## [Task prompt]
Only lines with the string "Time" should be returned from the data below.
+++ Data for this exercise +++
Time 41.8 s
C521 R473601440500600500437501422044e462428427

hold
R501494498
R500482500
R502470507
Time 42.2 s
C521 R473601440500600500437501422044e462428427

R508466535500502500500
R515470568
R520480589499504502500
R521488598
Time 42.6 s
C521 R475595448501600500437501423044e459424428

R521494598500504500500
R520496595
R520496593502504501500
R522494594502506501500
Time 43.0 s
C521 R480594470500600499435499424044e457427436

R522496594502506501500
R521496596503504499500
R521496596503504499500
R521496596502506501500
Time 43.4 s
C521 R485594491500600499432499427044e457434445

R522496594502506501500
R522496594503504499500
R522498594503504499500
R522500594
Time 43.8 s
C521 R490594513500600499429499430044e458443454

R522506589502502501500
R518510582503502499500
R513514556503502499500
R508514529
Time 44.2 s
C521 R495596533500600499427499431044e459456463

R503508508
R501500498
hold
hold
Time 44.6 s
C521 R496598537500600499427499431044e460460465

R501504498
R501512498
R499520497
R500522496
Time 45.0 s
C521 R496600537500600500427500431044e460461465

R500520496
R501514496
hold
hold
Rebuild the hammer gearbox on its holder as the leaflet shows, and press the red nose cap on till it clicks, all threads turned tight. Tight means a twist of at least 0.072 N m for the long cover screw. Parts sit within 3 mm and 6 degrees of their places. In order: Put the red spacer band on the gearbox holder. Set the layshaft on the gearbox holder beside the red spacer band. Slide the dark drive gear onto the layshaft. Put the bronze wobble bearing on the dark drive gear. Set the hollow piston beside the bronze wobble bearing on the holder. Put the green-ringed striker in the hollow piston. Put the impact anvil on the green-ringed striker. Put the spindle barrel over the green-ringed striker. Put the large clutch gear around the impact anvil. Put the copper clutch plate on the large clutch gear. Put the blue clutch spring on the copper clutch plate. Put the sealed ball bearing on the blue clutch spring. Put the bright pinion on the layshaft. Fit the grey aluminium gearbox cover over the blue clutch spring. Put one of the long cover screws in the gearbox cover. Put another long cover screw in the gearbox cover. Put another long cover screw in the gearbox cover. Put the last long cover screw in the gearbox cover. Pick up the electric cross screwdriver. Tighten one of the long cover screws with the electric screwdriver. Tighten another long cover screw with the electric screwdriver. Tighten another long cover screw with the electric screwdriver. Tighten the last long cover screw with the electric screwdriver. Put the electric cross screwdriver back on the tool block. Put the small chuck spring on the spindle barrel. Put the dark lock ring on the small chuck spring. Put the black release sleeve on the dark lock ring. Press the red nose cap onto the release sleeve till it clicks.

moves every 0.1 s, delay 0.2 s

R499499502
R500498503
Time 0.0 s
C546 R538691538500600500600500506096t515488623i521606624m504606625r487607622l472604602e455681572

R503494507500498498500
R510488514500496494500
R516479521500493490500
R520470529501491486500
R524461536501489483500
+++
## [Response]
Time 41.8 s
Time 42.2 s
Time 42.6 s
Time 43.0 s
Time 43.4 s
Time 43.8 s
Time 44.2 s
Time 44.6 s
Time 45.0 s
Time 0.0 s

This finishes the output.